Family owned and operated since 1962, Napoli Villa Ristorante Italiano is one of Indy's top, locally owned Italian restaurants. Beginning as a small pizzeria, Napoli Villa Ristorante Italiano has grown into a full service restaurant over the last 50 years.
A good pizza shop can be difficult to find, especially when you’re looking for one that brings a Chicago-style taste to a non-Chicago locale. But if you find yourself near South of Chicago, you’ll find a pizza shop that aims to please and hits the mark well. The owners, Bob and Beverly, are from Chicago but have lived in Indy 16 years. They’re very passionate about their work and eager to please. The first five toppings are free at South of Chicago. Deep dish is available in a personal size, or treat the family to a 14-incher that feeds three for less than 20 bucks with drinks included.
Relying on Italian hospitality and good food, Milano Inn has stood watch as Indianapolis has evolved. It was founded during the Great Depression, flourished as manufacturers prospered during the 1940s and survived as subdivisions lured families to the suburbs starting in the 1950s. It has seen the rise and fall of Market Square Arena and the Hoosier Dome. Skyscrapers, world-class hotels, and a resurgence in urban living has revitalized downtown in recent years and, as always, Milano Inn has welcomed those from the neighborhood and beyond with warmth, and tried and true family recipes.
Somewhat off the beaten path, Iozzo’s boasts one of the coolest outdoor dining areas in town: a secluded courtyard behind the 19th century brick building, shaded by trees and enlivened by flowers and plants. The interior doesn’t lack for old-world charm, either. Although essentially southern Italian in style, the menu offers vibrant flavors, home-made sauces and frequent fish specials. Quality is consistently good. And you get a sense that they really know what they’re doing in the kitchen. The wine list is quite extensive, with a good number of well-chosen, moderately-priced selections and a few surprises: Shafer Hillside, anyone?
This colorful little strip-mall joint was purchased by a couple of regulars. Mostly a breakfast/lunch spot, they've expanded their hours for dinner three nights a week. Word is they've got 40 omelets. MMM. OMELETS.
Authentic Italian favorites on 86th Street — kind of. It's tucked away behind a strip mall on the southeast corner of 86th and Ditch. Chef Mario DiRosa hails from Naples, Italy, creating Italian cuisine like the famed lasagna with veal meatballs. Rumor has it that Amalfi Ristorante makes the best eggplant parmagiana in the city. Be sure to try the gnocchi, hand-rolled stuffed potato dumplings. Leave the kids at home: Only 18-year-olds and older are allowed in this restaurant.
The new location on College may be spiffy, but the quality of the fare here is consistently wonderful. Thoughtfully prepared and smartly presented for a reasonable price, Ravioli della Mamma is composed of large squares of fresh spinach and cheese ravioli served with a pesto cream sauce. Rich yet delicate, creamy but never cloying, it might be one of the top vegetarian entrees in the city.
Café Nonna serves customers traditional Italian Gelato using original recipes from Italy and 28 flavors of soft serve ice cream.
The food remains excellent at this Northside mainstay — homemade pasta, perfect sauces, fresh ingredients.
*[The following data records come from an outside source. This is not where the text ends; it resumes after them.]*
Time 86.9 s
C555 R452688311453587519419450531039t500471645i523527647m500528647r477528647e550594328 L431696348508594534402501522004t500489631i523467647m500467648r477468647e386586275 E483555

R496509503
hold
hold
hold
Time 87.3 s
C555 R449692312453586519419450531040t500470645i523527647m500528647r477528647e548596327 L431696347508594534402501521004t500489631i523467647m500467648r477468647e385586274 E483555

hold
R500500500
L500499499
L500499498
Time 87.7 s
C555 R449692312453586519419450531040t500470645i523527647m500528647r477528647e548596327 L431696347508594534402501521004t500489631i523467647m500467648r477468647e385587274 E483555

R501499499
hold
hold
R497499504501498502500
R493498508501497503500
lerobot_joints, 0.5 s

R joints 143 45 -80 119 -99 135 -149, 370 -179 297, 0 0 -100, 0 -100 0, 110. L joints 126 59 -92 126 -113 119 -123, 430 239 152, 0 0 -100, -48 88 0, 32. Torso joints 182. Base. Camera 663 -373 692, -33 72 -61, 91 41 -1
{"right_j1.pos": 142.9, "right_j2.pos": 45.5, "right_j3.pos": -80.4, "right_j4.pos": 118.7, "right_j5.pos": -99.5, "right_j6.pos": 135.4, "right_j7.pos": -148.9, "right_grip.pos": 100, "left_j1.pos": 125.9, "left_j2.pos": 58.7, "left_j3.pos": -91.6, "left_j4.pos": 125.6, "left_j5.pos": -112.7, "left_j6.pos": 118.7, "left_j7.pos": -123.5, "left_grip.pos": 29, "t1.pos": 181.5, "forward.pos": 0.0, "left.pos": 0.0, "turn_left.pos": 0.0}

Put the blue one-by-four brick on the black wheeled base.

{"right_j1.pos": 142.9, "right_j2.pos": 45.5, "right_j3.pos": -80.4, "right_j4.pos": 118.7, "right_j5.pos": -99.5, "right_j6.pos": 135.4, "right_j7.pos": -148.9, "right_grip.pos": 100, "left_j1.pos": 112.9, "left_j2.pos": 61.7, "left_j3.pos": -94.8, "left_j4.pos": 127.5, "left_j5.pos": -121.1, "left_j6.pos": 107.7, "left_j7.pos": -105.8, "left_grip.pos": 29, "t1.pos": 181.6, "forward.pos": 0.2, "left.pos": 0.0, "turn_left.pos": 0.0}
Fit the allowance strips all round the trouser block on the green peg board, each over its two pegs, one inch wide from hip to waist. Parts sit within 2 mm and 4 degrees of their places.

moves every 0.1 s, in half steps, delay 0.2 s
It's traditional Italian all the way, for what that's worth; don't expect the envelope to be pushed. But you can count on a Tortelloni alla Papalina featuring huge, fat, perfectly al dente parcels of pasta stuffed with ricotta and dressed with intensely-flavored crimini mushrooms; a perfectly-prepared Veal Ossobuco; and a house-made tiramisu that's outstanding and ethereally light.
Patrick Aasen, who made a name for himself as chef and owner of Arturo's on 86th Street and Keystone Avenue, seems to have lost his touch with his latest effort in Carmel's Arts District. The gorgonzola ravioli is laden down with a sauce so thick it makes it tough to finish the dish; the spaghetti carbonera is spoiled by strongly flavored onions; and the veal parmesan is soggy and overdone. A restaurant of this pedigree should deliver more.
Fresco Italian Café on the Canal offers a wide selection of homemade Italian sandwiches, fresh salads, flatbread pizza, specialty mixed drinks, wine and local beers. And of course, the Italian beef sandwich we’re known for.
Occupying a highly desirable location facing Meridian Street at 126th Street, J. Razzo’s is about as visible as a restaurant can get in Carmel. Service is professional and calmly efficient; the atmosphere is cool and relaxing; there's no Sinatra on the soundtrack. So why hasn't J. Razzo's become a Carmel destination? Quite simply, the food, which ranges from from somewhat better than good to less than mediocre. The cioppino, an Italian fish stew, is properly cooked and nicely spiced, but the veal parmigiano was slathered with a pasty, processed-tasting tomato sauce, and the gnocchi was cooked to a porridge-like consistency.